In his speech, Solheim notes that we are destroying biodiversity, polluting the planet, and increasing the global temperature. “We see Mother Earth fighting back”, he says referring to the cyclones in the Caribbean and the US, floods in Bangladesh and parts of South Asia, landslides in Sierra Leone, the melting of the Arctic, sand and dust storms in Iran and the Middle East.
But it wasn’t all bad news in 2017, Solheim argues. The Minamata Convention on Mercury came into effect, aimed at reducing mercury pollution. The Kigali Protocol was adopted, aimed at reducing the manufacture and use of Hydrofluorocarbons (HFCs). Then there was COP23. “Every nation, except one, is on board for the Paris Agreement,” Solheim says.
And the UNEP got “two million pledges from individuals for our fight pollution, or ending pollution pledge”.
The UK and Canada launched the “Powering Past Coal” alliance.
Also in 2017, China’s president Xi Jinping, at the 19th National Congress of the Communist Party of China, set out an “ecological civilisation as the big aim for China”.
Solheim talks about the Sustainable Development Goals. He talks about pollution, which is “front and centre” of the UNEP General Assembly. And he talks about decoupling economic growth from pollution. “Some people say it’s not possible,” he says. “I tell you, not only possible, it’s happening basically everywhere.”
Humanity is, according to Solheim, “stepping up to the challenge”.
Solheim seems to have forgotten the comment he gave to the Guardian only a few weeks ago. In reaction to a report by the World Meteorological Organization that revealed record levels of greenhouse gas concentrations in the atmosphere in 2016, Solheim said,
“The numbers don’t lie. We are still emitting far too much and this needs to be reversed. What we need now is global political will and a new sense of urgency.”
“We need business”
“We need business,” Solheim says in his speech to the Committee of Permanent Representatives. “When I come into UN Environment and the UN system at large, I take it as one of my absolute priorities to change the way we work with business.”
Solheim says,
This is not to say that all businesses are doing well, obviously we can find bad apples within business, I mean it’s very clear. As we can find bad apples in civil society, and even governments, who do bad things. But overall, businesses are a force for good.

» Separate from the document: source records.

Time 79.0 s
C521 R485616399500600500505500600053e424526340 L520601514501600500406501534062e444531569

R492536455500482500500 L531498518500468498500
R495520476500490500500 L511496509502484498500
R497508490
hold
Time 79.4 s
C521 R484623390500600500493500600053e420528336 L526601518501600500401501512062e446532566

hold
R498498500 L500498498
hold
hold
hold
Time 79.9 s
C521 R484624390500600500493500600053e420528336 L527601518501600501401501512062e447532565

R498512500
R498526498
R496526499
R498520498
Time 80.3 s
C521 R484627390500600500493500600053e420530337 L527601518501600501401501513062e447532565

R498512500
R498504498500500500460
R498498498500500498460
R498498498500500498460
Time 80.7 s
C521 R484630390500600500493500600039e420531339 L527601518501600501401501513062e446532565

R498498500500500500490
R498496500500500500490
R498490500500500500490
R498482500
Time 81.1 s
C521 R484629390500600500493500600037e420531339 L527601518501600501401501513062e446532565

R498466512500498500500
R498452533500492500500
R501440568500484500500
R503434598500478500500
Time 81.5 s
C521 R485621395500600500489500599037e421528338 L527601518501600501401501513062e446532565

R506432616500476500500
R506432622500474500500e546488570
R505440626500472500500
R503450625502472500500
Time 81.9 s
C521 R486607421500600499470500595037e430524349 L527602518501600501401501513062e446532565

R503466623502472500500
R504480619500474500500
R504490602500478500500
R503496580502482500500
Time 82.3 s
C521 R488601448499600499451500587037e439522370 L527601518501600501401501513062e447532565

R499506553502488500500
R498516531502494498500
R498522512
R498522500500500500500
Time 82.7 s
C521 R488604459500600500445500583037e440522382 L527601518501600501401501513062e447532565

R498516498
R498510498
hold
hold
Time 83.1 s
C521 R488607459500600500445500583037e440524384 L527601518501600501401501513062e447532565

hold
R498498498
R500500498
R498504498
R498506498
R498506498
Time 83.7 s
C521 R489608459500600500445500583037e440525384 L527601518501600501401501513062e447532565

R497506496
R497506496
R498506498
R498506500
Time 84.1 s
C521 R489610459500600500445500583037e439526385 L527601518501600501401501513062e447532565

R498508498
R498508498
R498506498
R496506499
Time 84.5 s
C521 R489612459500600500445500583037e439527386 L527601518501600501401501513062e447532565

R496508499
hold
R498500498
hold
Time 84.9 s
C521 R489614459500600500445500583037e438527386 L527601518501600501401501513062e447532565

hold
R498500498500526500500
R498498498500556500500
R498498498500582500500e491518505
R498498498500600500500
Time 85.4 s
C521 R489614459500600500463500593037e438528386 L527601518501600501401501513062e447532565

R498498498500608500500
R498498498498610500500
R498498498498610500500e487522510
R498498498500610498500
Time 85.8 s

It’s difficult to know where to begin with this sort of Panglossian statement. Just 100 companies are responsible for 71% of global greenhouse gas emissions since 1998. Yet the UNEP targets individuals to reduce their pollution. And partners with corporations.
Solheim seems oblivious to the governments around the world that are in thrall to corporations and their lobbyists. He appears not to have heard of the massive tax evasion by multilateral corporations exposed in the Panama Papers and more recently in the Paradise Papers.
And the examples that Solheim gives of business “driving the change” are all problematic.
Bike sharing in China
Solheim tells his audience that there are 100 bicycles provided by Mobike, a Chinese bike sharing company. “Please use these Mobikes”, Solheim says.
“This is a private sector solution. The city government of Beijing has given zero economic support to this. It’s business. Business providing the bikes, but so many people are using them that the price comes down to 10 cents per ride, which most people can afford to do. Simply to make a business solution at scale to a problem which is how to move around in the cities.”
This would have been a good time to talk about the necessity of regulation. The photograph below is of a bicycle dump in the city of Xiamen in China. The pile of bikes covers the area of a football field. The pile includes bikes from Mobike, Ofo and the now-bankrupt Bluegogo:
Electric cars
Solheim says that, “Every car company in the world is now going into electical mobility.” Tesla announced last week that they are going to make cars that will go 1,000 kilometres per charge. “This is of course a revolution,” Solheim says.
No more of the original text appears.